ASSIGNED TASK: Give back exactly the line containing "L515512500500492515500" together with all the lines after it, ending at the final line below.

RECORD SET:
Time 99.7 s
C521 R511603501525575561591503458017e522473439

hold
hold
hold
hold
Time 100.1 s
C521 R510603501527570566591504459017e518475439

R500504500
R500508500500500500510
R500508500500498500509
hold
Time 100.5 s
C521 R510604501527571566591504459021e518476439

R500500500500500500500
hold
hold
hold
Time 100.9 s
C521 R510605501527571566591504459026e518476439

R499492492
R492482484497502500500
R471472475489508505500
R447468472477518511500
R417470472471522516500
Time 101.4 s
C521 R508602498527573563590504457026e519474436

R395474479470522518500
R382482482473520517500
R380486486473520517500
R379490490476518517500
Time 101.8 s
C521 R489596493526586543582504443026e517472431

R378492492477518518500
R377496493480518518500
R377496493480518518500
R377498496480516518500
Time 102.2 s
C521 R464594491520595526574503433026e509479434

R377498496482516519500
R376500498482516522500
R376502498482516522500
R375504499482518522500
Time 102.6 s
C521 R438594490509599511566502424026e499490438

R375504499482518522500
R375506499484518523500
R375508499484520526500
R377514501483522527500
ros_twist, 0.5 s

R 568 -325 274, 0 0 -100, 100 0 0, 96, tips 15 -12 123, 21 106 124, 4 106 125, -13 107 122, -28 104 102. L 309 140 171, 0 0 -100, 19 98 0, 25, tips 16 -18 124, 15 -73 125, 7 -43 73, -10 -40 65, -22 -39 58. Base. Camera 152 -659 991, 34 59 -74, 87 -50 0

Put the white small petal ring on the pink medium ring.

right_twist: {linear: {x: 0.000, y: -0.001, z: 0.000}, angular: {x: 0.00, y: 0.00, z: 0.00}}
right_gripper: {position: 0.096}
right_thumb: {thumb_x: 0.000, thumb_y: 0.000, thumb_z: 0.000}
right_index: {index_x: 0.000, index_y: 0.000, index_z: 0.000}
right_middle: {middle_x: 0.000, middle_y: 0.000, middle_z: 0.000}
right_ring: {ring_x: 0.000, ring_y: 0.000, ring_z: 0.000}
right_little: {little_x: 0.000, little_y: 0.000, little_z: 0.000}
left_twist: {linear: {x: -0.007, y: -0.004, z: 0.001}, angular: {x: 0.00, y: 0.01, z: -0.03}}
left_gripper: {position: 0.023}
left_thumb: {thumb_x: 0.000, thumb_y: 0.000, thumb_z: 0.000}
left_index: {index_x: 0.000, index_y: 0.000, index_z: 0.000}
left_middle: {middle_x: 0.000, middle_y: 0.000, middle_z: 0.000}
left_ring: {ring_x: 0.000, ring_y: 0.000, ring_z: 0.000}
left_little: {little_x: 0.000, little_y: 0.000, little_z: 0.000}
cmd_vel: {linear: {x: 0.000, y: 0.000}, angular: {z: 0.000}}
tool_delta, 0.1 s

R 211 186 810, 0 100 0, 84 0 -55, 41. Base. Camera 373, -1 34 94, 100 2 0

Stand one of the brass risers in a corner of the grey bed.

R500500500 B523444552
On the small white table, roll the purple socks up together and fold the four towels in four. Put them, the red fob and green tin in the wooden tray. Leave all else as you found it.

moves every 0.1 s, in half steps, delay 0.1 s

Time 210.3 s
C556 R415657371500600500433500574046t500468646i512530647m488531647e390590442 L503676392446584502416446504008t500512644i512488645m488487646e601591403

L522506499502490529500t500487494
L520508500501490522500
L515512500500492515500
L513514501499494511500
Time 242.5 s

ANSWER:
L515512500500492515500
L513514501499494511500
Time 242.5 s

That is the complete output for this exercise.